Rep. Cori Bush has also recently introduced a comprehensive Reparations NOW resolution that addresses issues of systemic inequality. California passed legislation establishing a state-wide commission to study and develop reparations proposals, and has issued a comprehensive report for consideration. Cities across the country are establishing commissions and task forces, looking into abuses in their own backyards.
Leaders across the country are taking notice: The U.S. Conference of Mayors, the Players Coalition of professional athletes, coaches and owners across leagues, Amalgamated Bank, and many more have picked up the banner to endorse reparations. White allied groups are also committed to truth-telling. Ben and Jerry’s Ice Cream has issued a call to corporations to collectively use their power and privilege to reckon with the past.
The Virginia and Princeton theological seminaries are addressing reparations, and dioceses of the Episcopal Church in several jurisdictions have committed financial restitution as a moral acknowledgment of the church’s historic complicity. The financial backers of many of the country’s top universities were wealthy slave owners, an ugly truth that can no longer be pushed aside. Georgetown University, which stands today because of the sale of Black people owned by its founding Jesuits, has announced a $100 million commitment towards a foundation for descendants of those that saved the university from bankruptcy. Harvard University has dedicated $100 million to begin to atone for its extensive ties to enslavement and perpetuation of racial inequality. And in Virginia, a reparations bill was passed by the state legislature in 2021 that targets five schools with ties to slavery, including the University of Virginia and the College of William and Mary, all of whom owe their foundational success to the forced labor of enslaved human beings who helped build and run the institutions in their early days.

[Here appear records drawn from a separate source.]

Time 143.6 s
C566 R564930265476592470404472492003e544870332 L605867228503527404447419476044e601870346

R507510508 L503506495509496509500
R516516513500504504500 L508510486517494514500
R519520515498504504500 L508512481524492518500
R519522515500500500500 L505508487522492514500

Caskets are opening across the country, revealing burgeoning evidence of racial atrocities, lynchings, and massacres. Past damages are being uncovered and redressed: In California, the state has acknowledged the governmental theft of the lucrative Black-owned Bruce’s Beach property, and passed legislation to return it to its rightful owners. There are current efforts for redress from Ocoee, Florida’s 1920 election day bloodbath, and the 1919 terrorism that ravaged Elaine, Arkansas’ Black community.
The land housing the unimaginable horrors of Atlanta’s Chattahoochee Brick Company, which perpetuated slavery through convict leasing, is being reclaimed by the people, and displaced families in Palm Springs, California are seeking compensation and atonement for the callous razing and eviction of an entire community.

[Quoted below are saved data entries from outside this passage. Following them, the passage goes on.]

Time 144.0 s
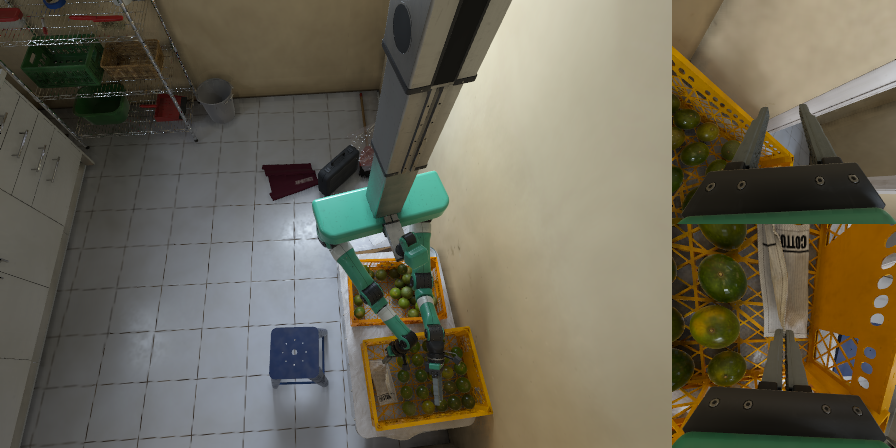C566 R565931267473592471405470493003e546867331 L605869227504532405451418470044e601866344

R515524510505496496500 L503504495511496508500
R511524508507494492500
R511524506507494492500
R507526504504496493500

In Tulsa, Oklahoma, renewed litigation is underway to achieve reparatory justice for the violent massacre of Black Wall Street. Recommendations from the commission formed in 2000 and charged with investigating the 1898 racial insurrection and coup d’état in Wilmington, North Carolina still await passage by the legislature. In 2019, remnants from the slave ship Clotilda were discovered, which in 1860 illegally transported Africans to Mobile Bay, Alabama — more than 50 years after the slave trade was abolished. Today, their descendants are exploring amends.
The role that federal, state, and local governments; corporations, industries, religious institutions, educational institutions, private estates, and other entities played in supporting the institution of slavery and its living legacies can no longer be ignored, dismissed, or swept under the rug. It’s a new day, with new energy and new possibilities. The fruit that we see today emanated from historic seeds that were planted and watered for generations. Reparations is no longer a stretch of the imagination or an unattainable goal but, very likely, a reality, and achievable in our lifetime.